The third beer was the Double Bit Amber, which Ted described as an "Americanized
ESB". This beer was nearly the same color as the first two, a medium amber. It had a
clean crystal malt aroma and flavor, with some Goldings hop flavor and a crisp bitter
finish. The balance was about even. Ted later remarked to me that he prefers a more
hop-dominant ESB, but his regular pub patrons prefer this milder version. It was a good
American Amber Ale style, and goes down smooth.

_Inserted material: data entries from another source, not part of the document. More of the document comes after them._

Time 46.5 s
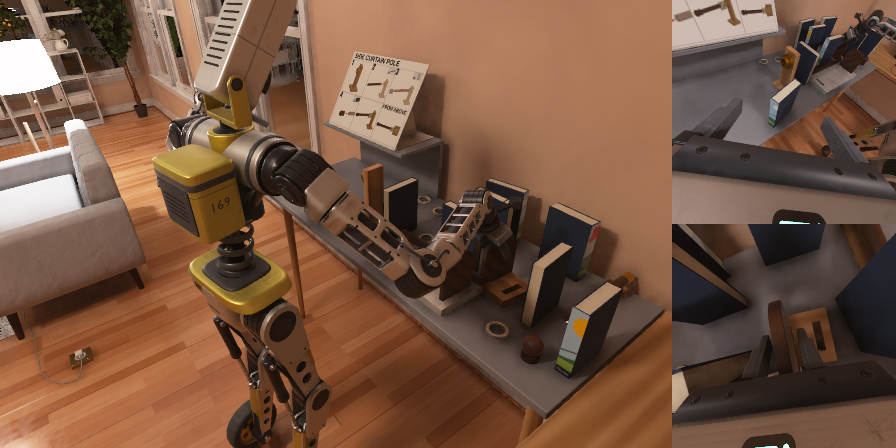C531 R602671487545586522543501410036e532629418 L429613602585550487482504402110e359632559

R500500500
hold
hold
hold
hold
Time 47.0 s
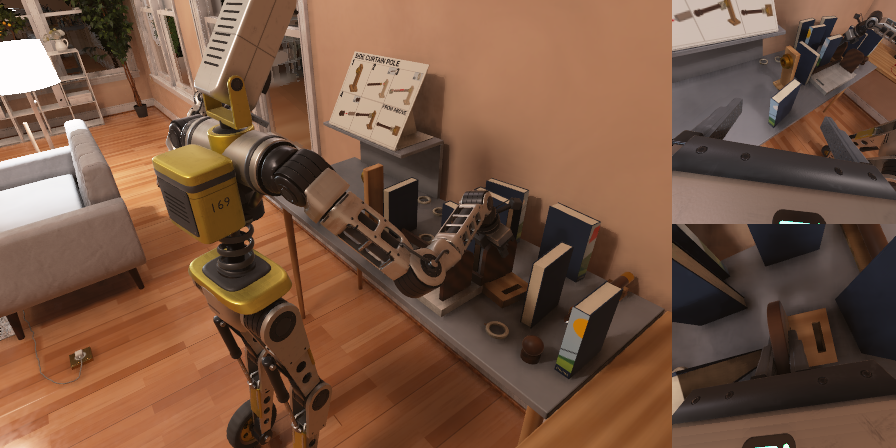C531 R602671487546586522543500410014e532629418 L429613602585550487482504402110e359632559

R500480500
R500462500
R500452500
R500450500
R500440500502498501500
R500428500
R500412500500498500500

The main course was a choice of sea bass or pork tenderloin. The sea bass had a mango
salsa and a side of crisp sweet potato "chips". The pork was
"ale-marinated", and it also had a side of sweet potatoes, this time mashed with
ginger. If we had to choose, I dont know what kind of beer we would pick to go with
both of these entrees, but the amber was the right beer. Both entrees were rather sweet,
and the balanced sweet malt/hoppy amber was a good balance. Something like the Hair of the
Dog Tripel that John Liechel brought to the meeting would have been an interesting
complement as well.
The final beer, as if we werent full enough, was an Imperial Stout. To me, this
stout was different that almost all RIS that Ive had. It had a huge chocolate
flavor. Ted said that this beer is a winter staple at the pub, but he does not distribute
it, and it clocks in at 9.6% alcohol. The flavor was big malt, with chocolate dominating,
but roasted barley underneath. Alcohol was evident, but the flavor was smooth and rich
into the finish with just enough bitterness to balance the sweetness.

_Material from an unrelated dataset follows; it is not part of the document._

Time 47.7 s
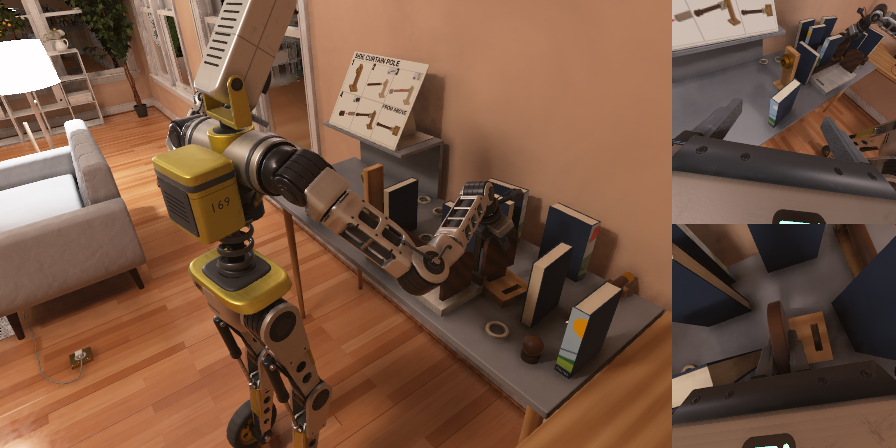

The dessert was a gingerbread square with a sweet whipped cream. The beer complemented
this dessert well, but the sweetness of the gingerbread brought out the roasty flavors of
the stout. A good match.
I really enjoyed the meal, and Bill did a great job of matching the courses with the
beers. The beers were all outstanding as well. Eel River distributes in bottles and in
kegs, and they also have a Ravensbrau Porter available. I couldnt find much to
nitpick about the beers. I enjoyed talking to Ted, and he welcomes homebrewers to the pub.
He says he hosts the local homebrewers, and readily shares brewing tips and yeast.
Im looking forward to stopping by as soon as we can make it up to the North Coast.